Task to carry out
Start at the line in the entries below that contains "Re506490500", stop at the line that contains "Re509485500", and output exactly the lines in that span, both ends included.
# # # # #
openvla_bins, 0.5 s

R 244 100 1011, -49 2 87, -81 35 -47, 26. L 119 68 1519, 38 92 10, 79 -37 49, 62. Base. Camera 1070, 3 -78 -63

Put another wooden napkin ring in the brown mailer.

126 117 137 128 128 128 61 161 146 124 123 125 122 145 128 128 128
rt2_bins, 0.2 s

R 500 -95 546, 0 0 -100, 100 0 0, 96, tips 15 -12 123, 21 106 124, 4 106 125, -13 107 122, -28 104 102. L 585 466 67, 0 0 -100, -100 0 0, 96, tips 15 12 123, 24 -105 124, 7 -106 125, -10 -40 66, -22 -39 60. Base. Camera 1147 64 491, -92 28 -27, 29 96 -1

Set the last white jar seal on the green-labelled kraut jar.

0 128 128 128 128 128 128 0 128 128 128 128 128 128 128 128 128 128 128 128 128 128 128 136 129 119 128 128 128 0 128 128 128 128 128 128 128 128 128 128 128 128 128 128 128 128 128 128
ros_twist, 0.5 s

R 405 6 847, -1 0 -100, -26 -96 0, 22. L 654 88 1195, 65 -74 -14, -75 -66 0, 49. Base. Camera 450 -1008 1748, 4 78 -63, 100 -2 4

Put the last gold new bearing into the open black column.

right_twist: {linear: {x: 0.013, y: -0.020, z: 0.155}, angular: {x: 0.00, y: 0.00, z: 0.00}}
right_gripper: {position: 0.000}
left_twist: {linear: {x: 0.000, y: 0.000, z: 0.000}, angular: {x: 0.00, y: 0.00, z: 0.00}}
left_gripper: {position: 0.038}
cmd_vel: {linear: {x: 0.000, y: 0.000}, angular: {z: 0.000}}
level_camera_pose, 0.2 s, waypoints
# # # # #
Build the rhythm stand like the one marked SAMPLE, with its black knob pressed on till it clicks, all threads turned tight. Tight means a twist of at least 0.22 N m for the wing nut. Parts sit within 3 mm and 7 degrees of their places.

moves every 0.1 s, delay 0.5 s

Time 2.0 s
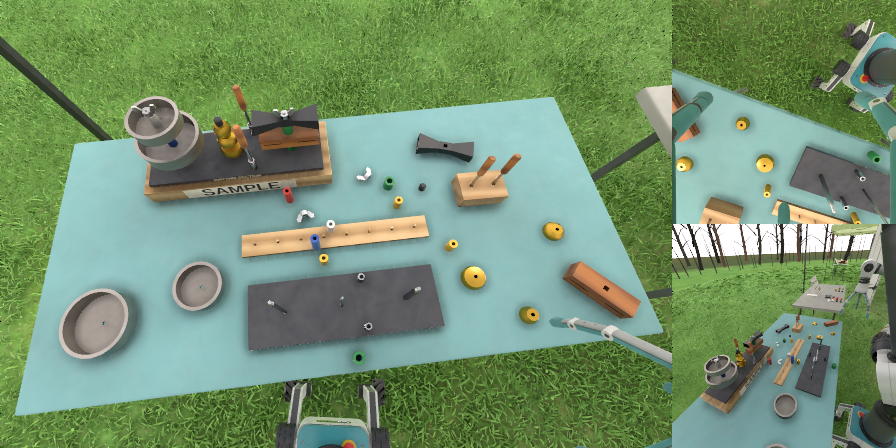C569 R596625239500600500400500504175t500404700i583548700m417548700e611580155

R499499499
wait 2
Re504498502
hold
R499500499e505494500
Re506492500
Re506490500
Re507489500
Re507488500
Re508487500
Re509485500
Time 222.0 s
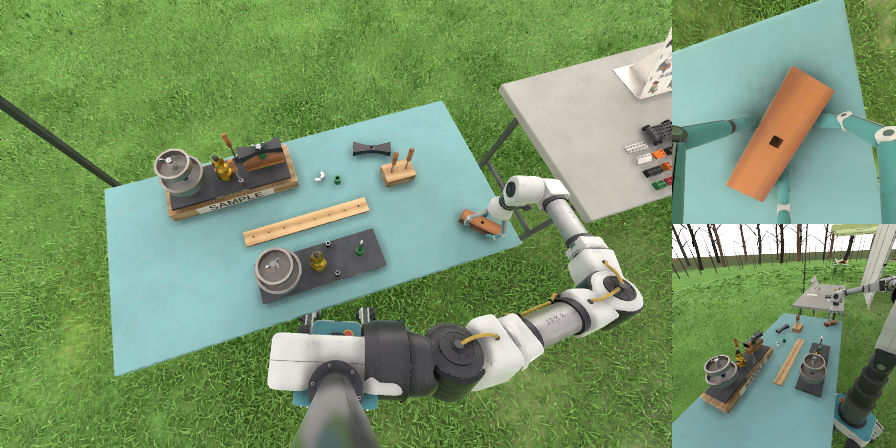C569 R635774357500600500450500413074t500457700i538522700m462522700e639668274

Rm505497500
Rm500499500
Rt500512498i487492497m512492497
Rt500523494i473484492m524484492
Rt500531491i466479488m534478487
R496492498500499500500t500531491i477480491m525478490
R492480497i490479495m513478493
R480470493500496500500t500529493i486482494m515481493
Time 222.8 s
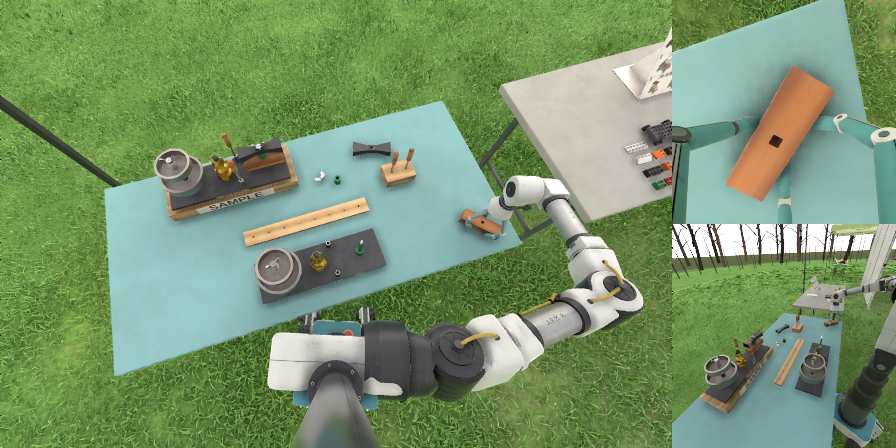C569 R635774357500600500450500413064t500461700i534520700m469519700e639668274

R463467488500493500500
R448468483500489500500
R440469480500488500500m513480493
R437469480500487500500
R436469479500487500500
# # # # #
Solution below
Re506490500
Re507489500
Re507488500
Re508487500
Re509485500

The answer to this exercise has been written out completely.